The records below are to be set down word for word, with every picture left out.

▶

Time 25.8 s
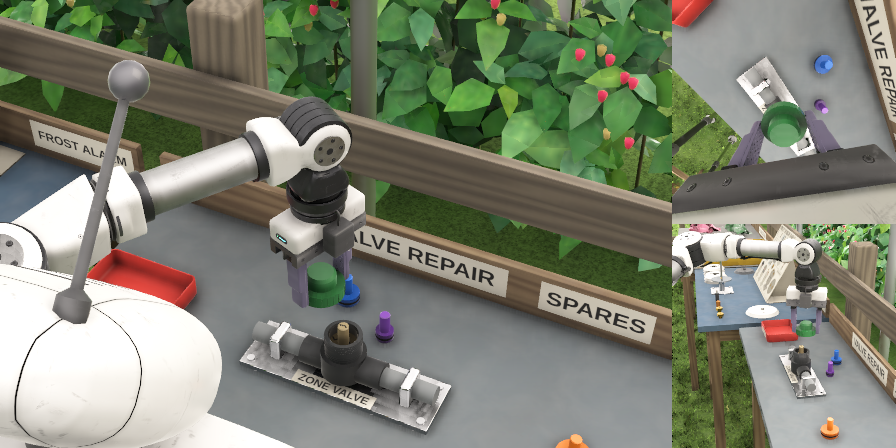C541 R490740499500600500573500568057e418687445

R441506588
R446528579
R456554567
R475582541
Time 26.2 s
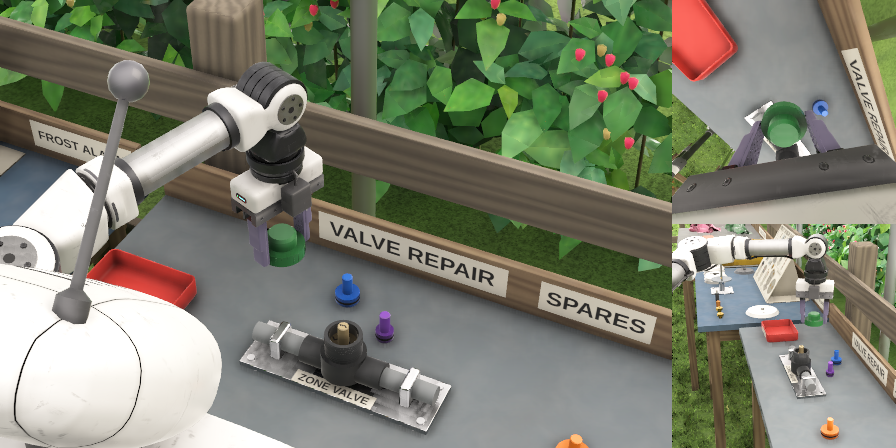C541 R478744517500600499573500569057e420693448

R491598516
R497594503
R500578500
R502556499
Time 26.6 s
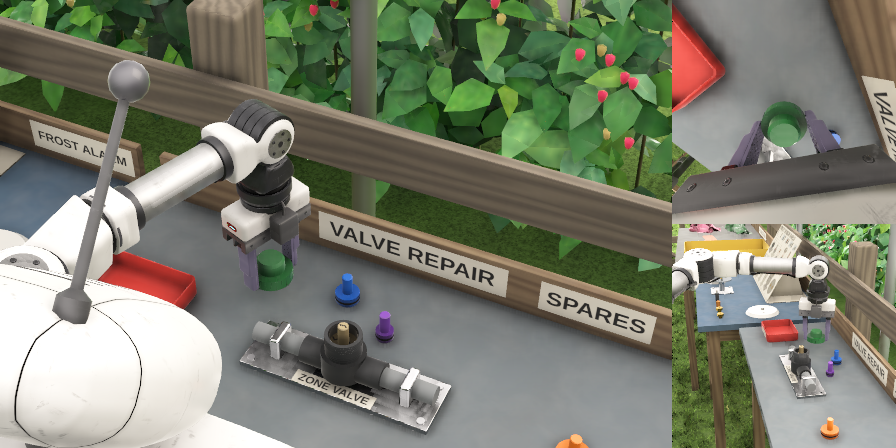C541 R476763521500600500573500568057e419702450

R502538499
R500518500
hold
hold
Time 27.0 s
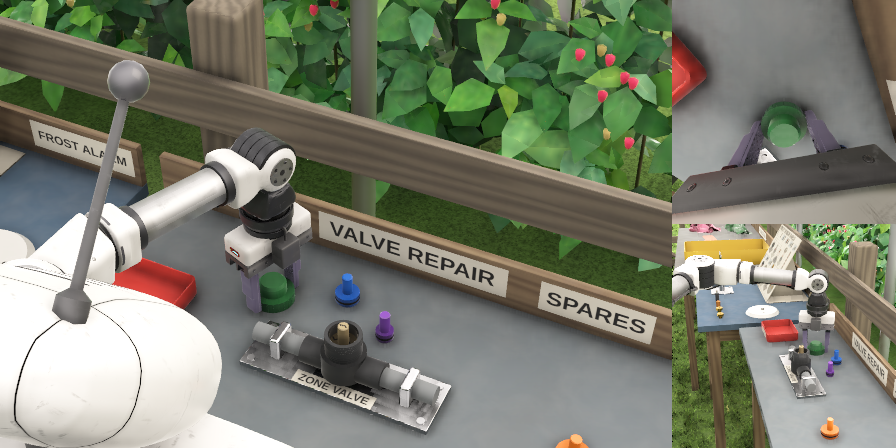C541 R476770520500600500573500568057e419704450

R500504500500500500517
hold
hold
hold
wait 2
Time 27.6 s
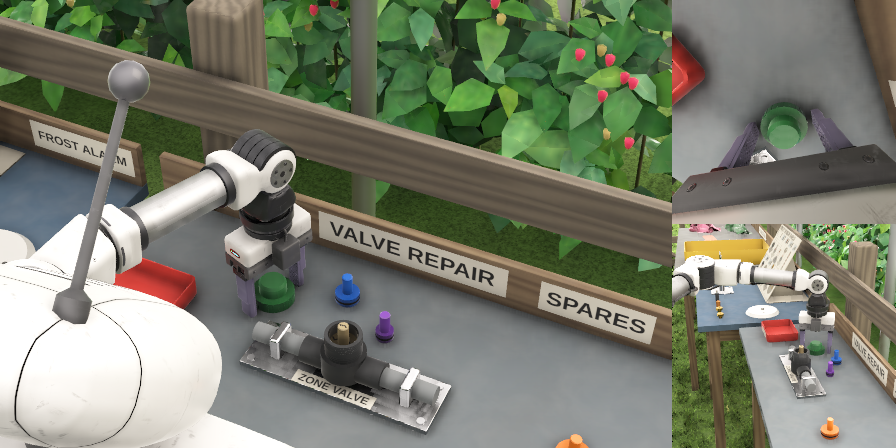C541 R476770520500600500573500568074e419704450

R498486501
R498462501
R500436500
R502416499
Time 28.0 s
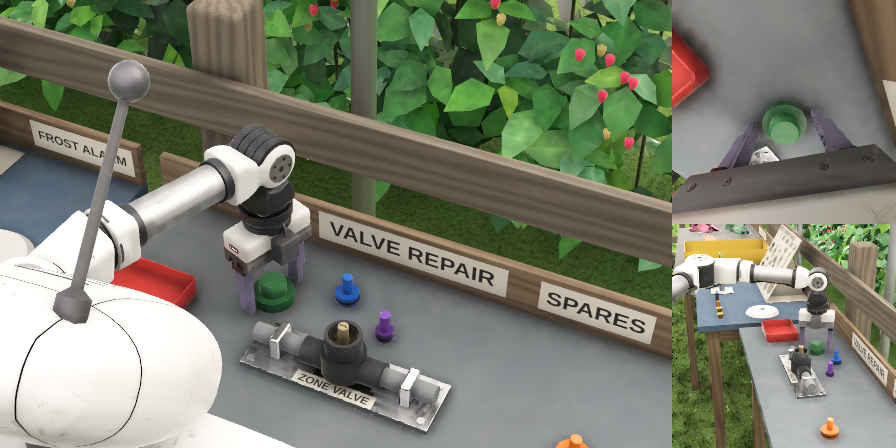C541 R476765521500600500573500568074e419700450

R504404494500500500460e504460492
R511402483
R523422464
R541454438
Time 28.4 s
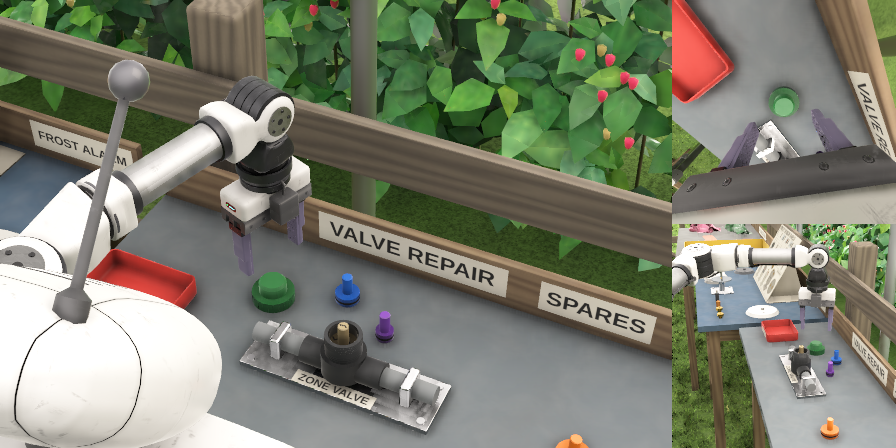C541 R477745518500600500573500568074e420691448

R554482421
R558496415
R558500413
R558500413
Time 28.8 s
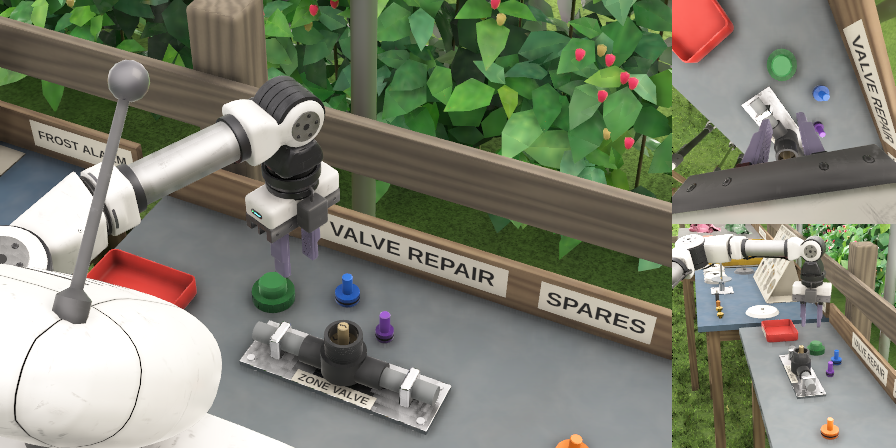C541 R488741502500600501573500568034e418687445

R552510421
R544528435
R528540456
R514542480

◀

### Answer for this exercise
Time 25.8 s
C541 R490740499500600500573500568057e418687445

R441506588
R446528579
R456554567
R475582541
Time 26.2 s
C541 R478744517500600499573500569057e420693448

R491598516
R497594503
R500578500
R502556499
Time 26.6 s
C541 R476763521500600500573500568057e419702450

R502538499
R500518500
hold
hold
Time 27.0 s
C541 R476770520500600500573500568057e419704450

R500504500500500500517
hold
hold
hold
wait 2
Time 27.6 s
C541 R476770520500600500573500568074e419704450

R498486501
R498462501
R500436500
R502416499
Time 28.0 s
C541 R476765521500600500573500568074e419700450

R504404494500500500460e504460492
R511402483
R523422464
R541454438
Time 28.4 s
C541 R477745518500600500573500568074e420691448

R554482421
R558496415
R558500413
R558500413
Time 28.8 s
C541 R488741502500600501573500568034e418687445

R552510421
R544528435
R528540456
R514542480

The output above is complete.